On a positive note, I understand that Blench is working together with an evolutionary biologist to work out a mathematical model which reflects their assumptions and theories about how languages change and diversify. I look forward to seeing this model and how it compares to phylogenetic models.
The talk slides are quite easy to follow if you’d like more detail on Blench’s arguments.

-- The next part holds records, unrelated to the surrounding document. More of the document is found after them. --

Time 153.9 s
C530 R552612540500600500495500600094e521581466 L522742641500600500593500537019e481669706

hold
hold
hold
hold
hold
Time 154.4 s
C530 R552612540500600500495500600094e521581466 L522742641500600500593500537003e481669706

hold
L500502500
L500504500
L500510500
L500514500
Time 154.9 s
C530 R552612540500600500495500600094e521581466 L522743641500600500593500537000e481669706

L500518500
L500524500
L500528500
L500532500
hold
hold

This may be a bit naive, but the simple fact that computational methods require machine-readable data should give them a headstart when it comes to transparency and replication. Furthermore, as noted by Blench, people using these methods tend to be distinct from the ones collecting the data; while this may be a problem when interpreting the data, it also promotes making data publicly available. I would consider both of these properties of data – machine-readable and publicly available – to be part of good scientific practice, and not really the norm in linguistics so far. So if nothing else, computational methods in linguistics may advance the field in terms of research data management.
True, though making data available is risky: researchers who put a lot of time into data collection want to see a return on their investment in terms of co-authorship. Also, some types of linguistic data cannot be ethically made public. One productive solution is a greater number of direct collaborations between data collectors and data analysers, and I think this is productive too.

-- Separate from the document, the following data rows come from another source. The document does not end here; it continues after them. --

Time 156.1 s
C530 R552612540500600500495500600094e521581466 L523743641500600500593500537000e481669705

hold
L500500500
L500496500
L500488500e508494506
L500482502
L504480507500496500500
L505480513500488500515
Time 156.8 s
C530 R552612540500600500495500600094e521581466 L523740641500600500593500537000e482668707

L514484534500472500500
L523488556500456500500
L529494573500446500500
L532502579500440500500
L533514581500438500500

I guess that’s what I hope increased interest in the data may fix. If availability of data becomes crucial, because the methods require it, the rewards for publishing data should increase.

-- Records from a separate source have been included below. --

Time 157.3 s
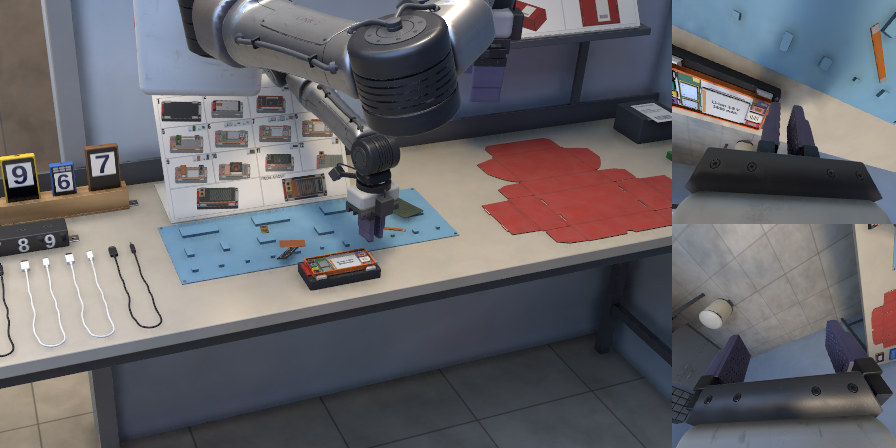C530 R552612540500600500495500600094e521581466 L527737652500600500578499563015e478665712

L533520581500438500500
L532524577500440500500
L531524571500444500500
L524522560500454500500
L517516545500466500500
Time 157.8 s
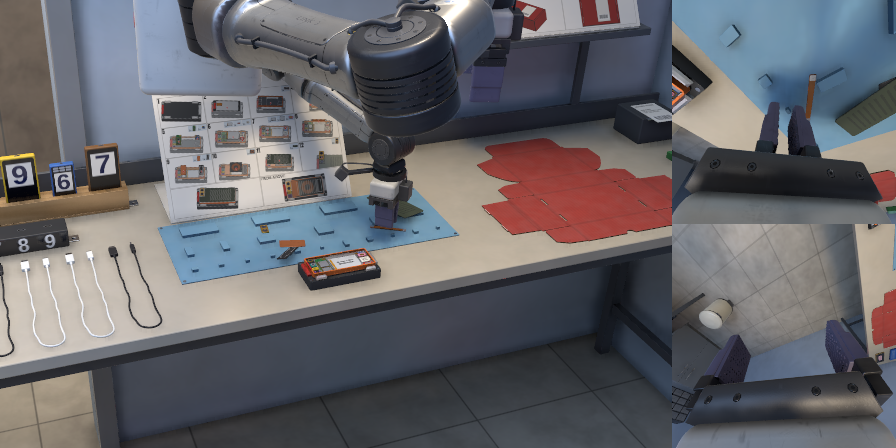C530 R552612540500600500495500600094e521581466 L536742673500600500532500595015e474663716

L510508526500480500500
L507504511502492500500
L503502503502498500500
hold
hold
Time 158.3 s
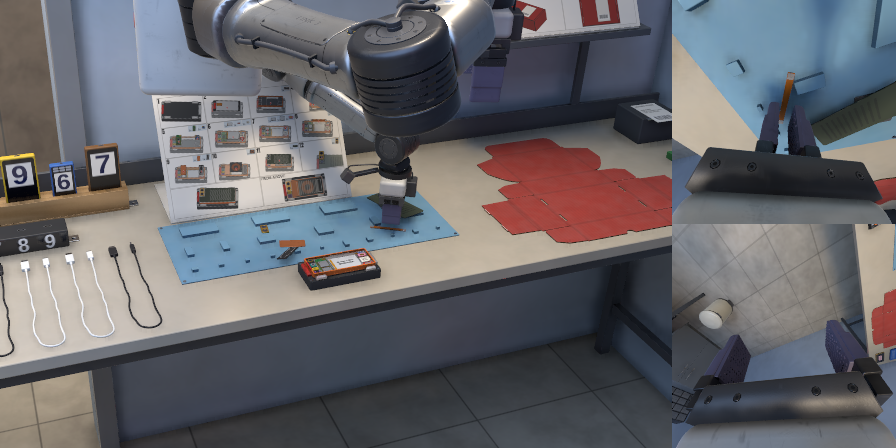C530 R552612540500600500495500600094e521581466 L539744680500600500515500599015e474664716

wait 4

Exactly: We need to make it standard that people publish the data they base their analyses upon! Otherwise: how do we actually want to achieve repeatability? It makes me almost mad that people still can get along publishing results without the data: it’s like saying that one converted water into wine or dust into gold: if nobody tries to repeat the claims, one can just claim anything… But this is also a problem of traditional historical linguistics, where people are used to telling that “X” is cognate with “Y” because of their authority, where what we actually really would need was a direct statement of sound correspondences (preferably in form of an alignment analysis). So I can only agree with Robert: if we follow the path of making things machine-readable and publicly available, we are coming much closer to good scientific practice and will also advance the field of traditional historical linguistics.